Ambiente: as crianças deficientes visuais foram selecionadas na Escola Anexa ao Instituto dos Cegos do Brasil Central - MG, após autorização da instituição e, posteriormente, dos pais ou responsáveis. As partes subseqüentes do estudo foram realizadas em ambiente domiciliar.

Equipamentos, materiais e instrumentos: utilizou-se para coleta de dados filmadora JVC GR - AX (6X zoom lens/low lux). Além disso, foram utilizados também os seguintes materiais e instrumentos: adaptador para fita VHS TC - 30, papel sulfite A4, jogo de tinta guache com 6 cores (solúvel em água e não tóxico), pincéis nº 6 e 8 (grande com cabo de madeira colorido), tubo de cola plástica (90g), toalha pequena, copo plástico, cópias de desenhos impressos ampliados. Os instrumentos utilizados foram: a) roteiro para entrevista de anamnese com a mãe contendo: dados de identificação da criança, de seus familiares, período gestacional, condições pré, peri e pós-natais; informações acerca do desenvolvimento motor geral e específico, lingüístico e cognitivo; dados atuais de comunicação e rotina da criança, dentre outros; b) roteiro para transcrição das filmagens, a partir dos atos comunicativos da criança e da mãe e c) roteiro para categorização pragmática do desempenho comunicativo das crianças.
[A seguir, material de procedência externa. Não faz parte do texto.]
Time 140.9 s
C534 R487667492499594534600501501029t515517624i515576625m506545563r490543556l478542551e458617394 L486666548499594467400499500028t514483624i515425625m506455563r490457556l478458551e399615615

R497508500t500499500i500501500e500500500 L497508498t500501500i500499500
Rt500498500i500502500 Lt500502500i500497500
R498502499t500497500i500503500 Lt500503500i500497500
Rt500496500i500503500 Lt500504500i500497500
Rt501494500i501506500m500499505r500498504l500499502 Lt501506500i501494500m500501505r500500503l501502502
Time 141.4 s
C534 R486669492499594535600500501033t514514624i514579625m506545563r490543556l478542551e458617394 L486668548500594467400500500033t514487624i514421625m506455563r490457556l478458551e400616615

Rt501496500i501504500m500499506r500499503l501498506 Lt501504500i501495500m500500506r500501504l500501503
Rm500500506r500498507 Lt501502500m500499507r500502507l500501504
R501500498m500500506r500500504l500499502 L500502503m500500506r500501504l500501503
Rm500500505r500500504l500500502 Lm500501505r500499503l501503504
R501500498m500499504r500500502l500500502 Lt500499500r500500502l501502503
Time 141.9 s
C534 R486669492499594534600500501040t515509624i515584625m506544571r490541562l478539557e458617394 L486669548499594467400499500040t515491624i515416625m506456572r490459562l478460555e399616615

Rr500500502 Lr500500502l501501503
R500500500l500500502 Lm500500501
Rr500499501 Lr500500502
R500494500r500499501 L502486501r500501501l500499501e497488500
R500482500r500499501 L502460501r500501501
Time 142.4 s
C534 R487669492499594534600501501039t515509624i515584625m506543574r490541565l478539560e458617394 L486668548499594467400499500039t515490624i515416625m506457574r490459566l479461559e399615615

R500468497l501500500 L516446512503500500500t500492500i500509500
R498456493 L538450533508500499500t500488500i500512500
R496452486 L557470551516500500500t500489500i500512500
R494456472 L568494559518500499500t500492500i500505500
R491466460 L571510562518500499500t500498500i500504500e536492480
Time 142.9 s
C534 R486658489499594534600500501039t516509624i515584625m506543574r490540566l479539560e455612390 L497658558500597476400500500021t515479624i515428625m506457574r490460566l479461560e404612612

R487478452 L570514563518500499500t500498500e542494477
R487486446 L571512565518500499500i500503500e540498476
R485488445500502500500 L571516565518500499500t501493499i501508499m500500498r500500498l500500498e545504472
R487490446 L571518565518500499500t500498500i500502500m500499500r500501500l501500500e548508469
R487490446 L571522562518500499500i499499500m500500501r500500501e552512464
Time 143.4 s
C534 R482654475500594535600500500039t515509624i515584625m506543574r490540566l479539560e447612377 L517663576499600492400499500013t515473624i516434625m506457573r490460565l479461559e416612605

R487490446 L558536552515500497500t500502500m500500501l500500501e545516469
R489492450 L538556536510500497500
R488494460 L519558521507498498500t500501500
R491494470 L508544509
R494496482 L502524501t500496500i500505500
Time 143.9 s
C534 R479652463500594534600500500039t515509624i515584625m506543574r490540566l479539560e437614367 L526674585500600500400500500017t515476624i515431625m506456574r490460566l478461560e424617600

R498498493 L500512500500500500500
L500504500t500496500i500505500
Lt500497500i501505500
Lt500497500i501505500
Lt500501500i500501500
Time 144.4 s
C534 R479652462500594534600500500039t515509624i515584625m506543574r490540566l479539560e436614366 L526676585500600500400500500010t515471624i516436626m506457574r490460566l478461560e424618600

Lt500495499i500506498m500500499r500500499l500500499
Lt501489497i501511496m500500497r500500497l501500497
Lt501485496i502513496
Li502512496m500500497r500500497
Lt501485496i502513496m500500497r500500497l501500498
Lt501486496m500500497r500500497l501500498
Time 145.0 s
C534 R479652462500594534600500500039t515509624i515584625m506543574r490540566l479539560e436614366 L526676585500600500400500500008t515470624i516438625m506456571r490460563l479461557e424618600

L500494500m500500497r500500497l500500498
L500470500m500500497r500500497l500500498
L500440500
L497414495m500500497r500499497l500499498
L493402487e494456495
Procedimento de coleta de dados: foram realizadas duas filmagens de interação mãe-criança em ambiente domiciliar, sendo uma sessão livre e uma planejada. Esse procedimento foi adotado para todas as crianças, atentando-se para o seguinte detalhe: foi realizada uma atividade planejada específica para as crianças cegas (CC) e outra para crianças com baixa visão (CBV). A primeira constou da confecção de um chocalho, utilizando-se para isso um refil de garrafa plástica (400ml), papel camurça (cor preta), tesoura pequena sem pontas e pequena quantidade de grãos (arroz). Para a segunda atividade, isto é, para as crianças com baixa visão, foi realizada uma atividade de pintura com duas páginas. Em uma página continha oito desenhos e em outra página apenas um, a fim de que mesmo aquelas crianças que possuíssem alteração significativa de campo visual fossem beneficiadas. Os desenhos foram retirados da revista infantil Picolé4 4 A Revista Infantil PICOLÉ é de entretenimento e informação voltada para crianças de 5 a 12 anos de idade. Ela oferece atividades que estimulam a percepção visual, o vocabulário e a ortografia e faz parte da coleção Revistas Coquetel. http://www.coquetel.com.br/produtos.asp#tit-box8 , acessado em dezembro de 2003. . Sendo assim, para fins de comparação, foi necessário efetuar três filmagens das crianças com visão normal (1 livre; 1 planejada para crianças cegas; 1 planejada para crianças com baixa visão). Cada filmagem durou em média 20 minutos.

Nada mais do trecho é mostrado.